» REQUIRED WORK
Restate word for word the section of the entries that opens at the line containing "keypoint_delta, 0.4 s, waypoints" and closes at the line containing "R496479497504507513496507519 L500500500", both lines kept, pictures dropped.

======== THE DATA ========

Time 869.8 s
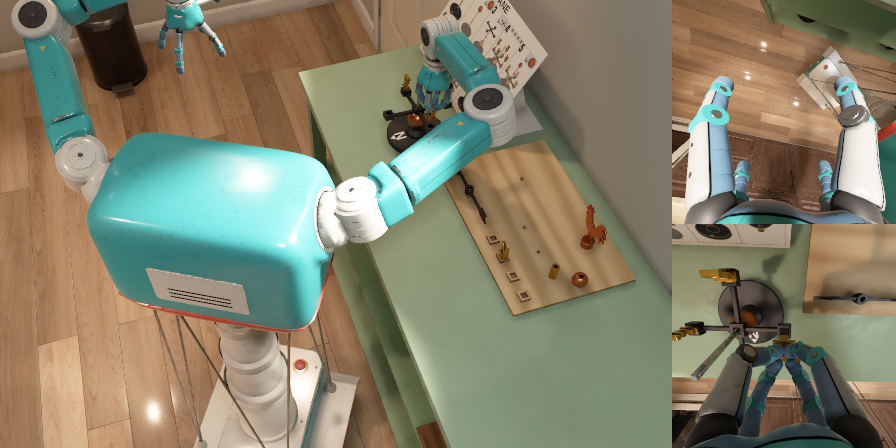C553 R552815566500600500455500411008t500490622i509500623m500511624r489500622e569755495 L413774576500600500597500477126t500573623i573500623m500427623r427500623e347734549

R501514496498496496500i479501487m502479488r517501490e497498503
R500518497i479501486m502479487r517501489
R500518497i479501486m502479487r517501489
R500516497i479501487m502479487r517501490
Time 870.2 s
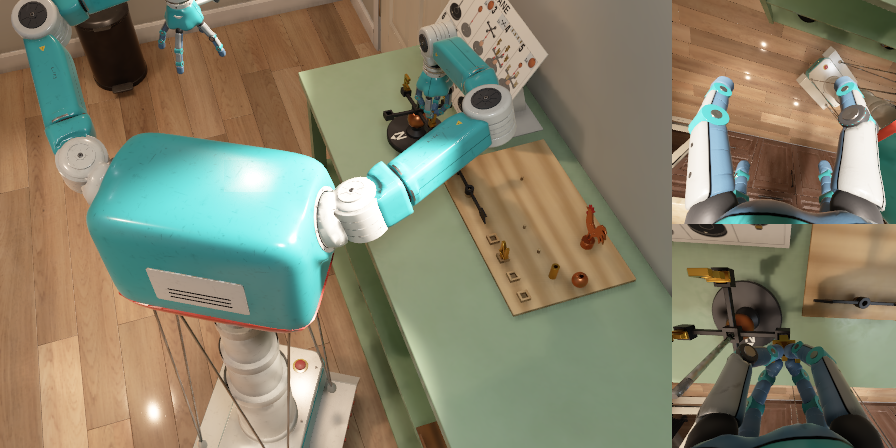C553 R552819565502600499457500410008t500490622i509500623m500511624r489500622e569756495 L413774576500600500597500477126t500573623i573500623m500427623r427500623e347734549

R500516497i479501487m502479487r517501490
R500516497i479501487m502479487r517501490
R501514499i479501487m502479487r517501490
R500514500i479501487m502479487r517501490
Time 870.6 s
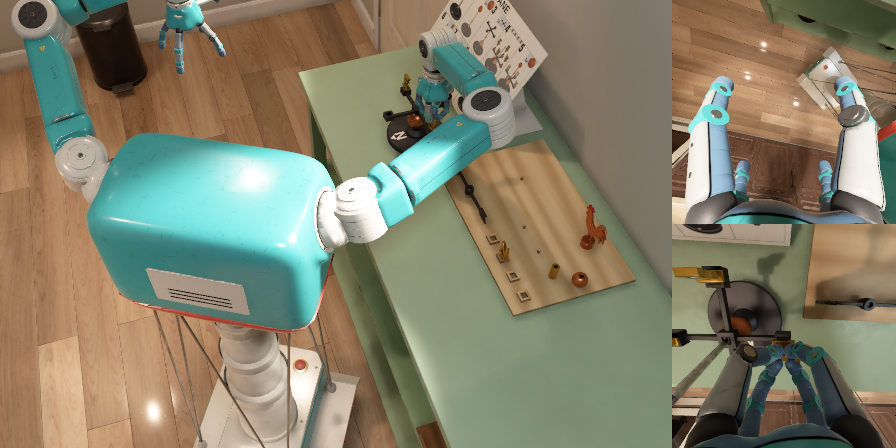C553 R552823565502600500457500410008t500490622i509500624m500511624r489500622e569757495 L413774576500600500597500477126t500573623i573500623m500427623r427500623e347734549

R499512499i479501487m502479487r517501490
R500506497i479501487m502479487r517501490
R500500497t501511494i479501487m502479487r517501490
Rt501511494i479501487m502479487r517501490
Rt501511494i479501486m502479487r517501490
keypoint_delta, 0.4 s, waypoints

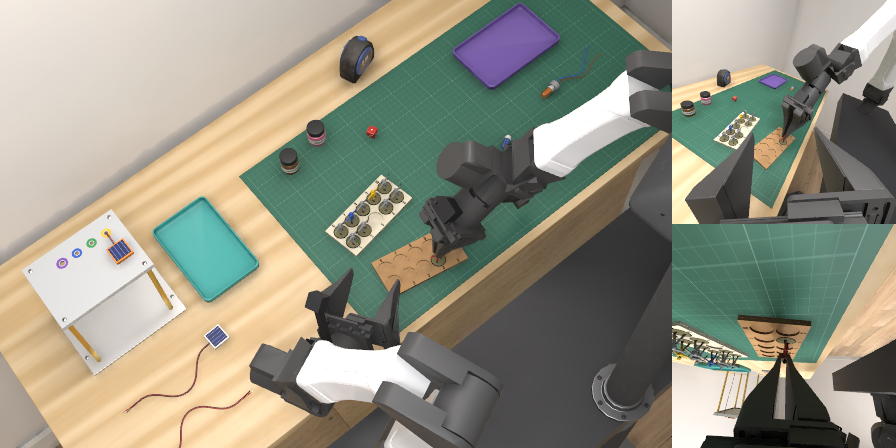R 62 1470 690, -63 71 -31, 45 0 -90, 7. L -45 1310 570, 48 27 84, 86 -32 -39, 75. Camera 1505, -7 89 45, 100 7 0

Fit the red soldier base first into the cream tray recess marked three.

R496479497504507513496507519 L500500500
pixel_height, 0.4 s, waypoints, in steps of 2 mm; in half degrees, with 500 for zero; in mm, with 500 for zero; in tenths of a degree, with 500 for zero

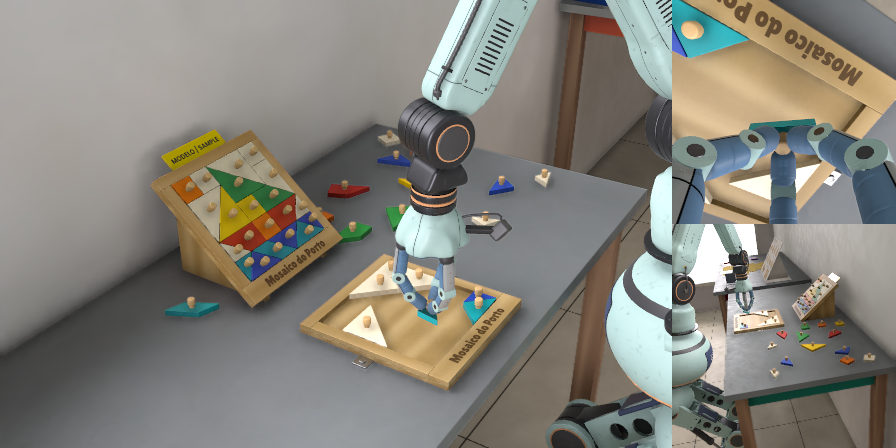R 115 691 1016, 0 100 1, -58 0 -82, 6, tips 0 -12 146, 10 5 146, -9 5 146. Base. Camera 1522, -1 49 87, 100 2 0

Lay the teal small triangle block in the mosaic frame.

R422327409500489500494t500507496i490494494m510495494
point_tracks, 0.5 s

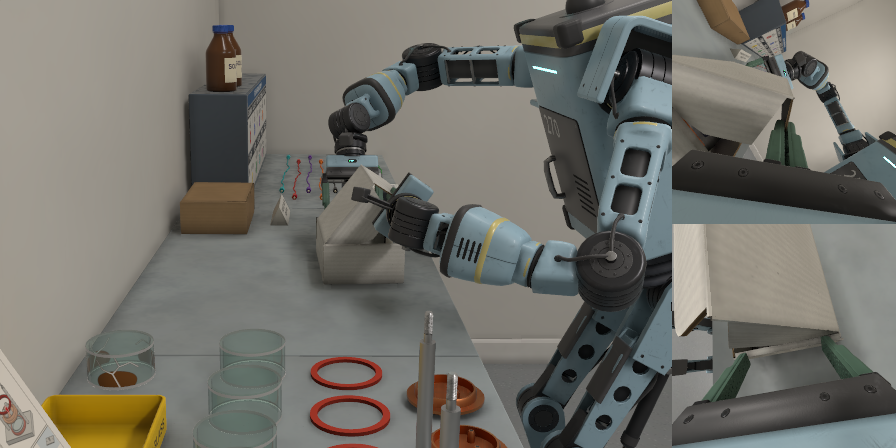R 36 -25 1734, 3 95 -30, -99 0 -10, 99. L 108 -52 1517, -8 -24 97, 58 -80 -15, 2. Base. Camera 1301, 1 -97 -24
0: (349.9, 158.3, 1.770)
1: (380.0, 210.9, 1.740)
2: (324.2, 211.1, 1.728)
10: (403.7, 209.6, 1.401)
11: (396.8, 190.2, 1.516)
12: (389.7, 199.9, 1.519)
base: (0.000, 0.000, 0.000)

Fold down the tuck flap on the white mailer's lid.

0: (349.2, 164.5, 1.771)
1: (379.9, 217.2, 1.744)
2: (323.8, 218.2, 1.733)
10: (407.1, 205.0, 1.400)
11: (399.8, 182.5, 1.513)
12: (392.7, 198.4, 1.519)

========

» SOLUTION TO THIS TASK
keypoint_delta, 0.4 s, waypoints

R 62 1470 690, -63 71 -31, 45 0 -90, 7. L -45 1310 570, 48 27 84, 86 -32 -39, 75. Camera 1505, -7 89 45, 100 7 0

Fit the red soldier base first into the cream tray recess marked three.

R496479497504507513496507519 L500500500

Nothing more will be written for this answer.